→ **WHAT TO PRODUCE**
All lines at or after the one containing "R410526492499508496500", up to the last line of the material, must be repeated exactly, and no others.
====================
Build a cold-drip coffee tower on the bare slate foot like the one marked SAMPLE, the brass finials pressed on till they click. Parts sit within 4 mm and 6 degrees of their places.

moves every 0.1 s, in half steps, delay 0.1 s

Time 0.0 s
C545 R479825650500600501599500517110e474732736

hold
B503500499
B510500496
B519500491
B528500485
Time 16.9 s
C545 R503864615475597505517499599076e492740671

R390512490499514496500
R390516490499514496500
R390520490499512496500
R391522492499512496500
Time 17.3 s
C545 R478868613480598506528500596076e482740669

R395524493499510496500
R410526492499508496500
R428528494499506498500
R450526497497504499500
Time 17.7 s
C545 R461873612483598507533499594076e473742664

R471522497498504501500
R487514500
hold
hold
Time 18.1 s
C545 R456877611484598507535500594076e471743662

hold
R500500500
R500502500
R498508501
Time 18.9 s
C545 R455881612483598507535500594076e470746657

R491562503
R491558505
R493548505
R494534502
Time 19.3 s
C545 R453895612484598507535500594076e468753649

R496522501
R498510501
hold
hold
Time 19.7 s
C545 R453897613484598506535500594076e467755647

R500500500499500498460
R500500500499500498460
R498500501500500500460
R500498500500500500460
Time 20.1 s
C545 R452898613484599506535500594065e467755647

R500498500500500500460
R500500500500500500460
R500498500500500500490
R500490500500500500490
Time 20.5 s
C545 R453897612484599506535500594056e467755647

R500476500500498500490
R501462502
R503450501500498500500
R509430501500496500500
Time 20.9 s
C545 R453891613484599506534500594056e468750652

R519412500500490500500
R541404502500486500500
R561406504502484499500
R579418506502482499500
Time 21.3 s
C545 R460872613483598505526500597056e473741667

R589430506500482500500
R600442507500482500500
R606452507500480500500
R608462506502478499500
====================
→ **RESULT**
R410526492499508496500
R428528494499506498500
R450526497497504499500
Time 17.7 s
C545 R461873612483598507533499594076e473742664

R471522497498504501500
R487514500
hold
hold
Time 18.1 s
C545 R456877611484598507535500594076e471743662

hold
R500500500
R500502500
R498508501
Time 18.9 s
C545 R455881612483598507535500594076e470746657

R491562503
R491558505
R493548505
R494534502
Time 19.3 s
C545 R453895612484598507535500594076e468753649

R496522501
R498510501
hold
hold
Time 19.7 s
C545 R453897613484598506535500594076e467755647

R500500500499500498460
R500500500499500498460
R498500501500500500460
R500498500500500500460
Time 20.1 s
C545 R452898613484599506535500594065e467755647

R500498500500500500460
R500500500500500500460
R500498500500500500490
R500490500500500500490
Time 20.5 s
C545 R453897612484599506535500594056e467755647

R500476500500498500490
R501462502
R503450501500498500500
R509430501500496500500
Time 20.9 s
C545 R453891613484599506534500594056e468750652

R519412500500490500500
R541404502500486500500
R561406504502484499500
R579418506502482499500
Time 21.3 s
C545 R460872613483598505526500597056e473741667

R589430506500482500500
R600442507500482500500
R606452507500480500500
R608462506502478499500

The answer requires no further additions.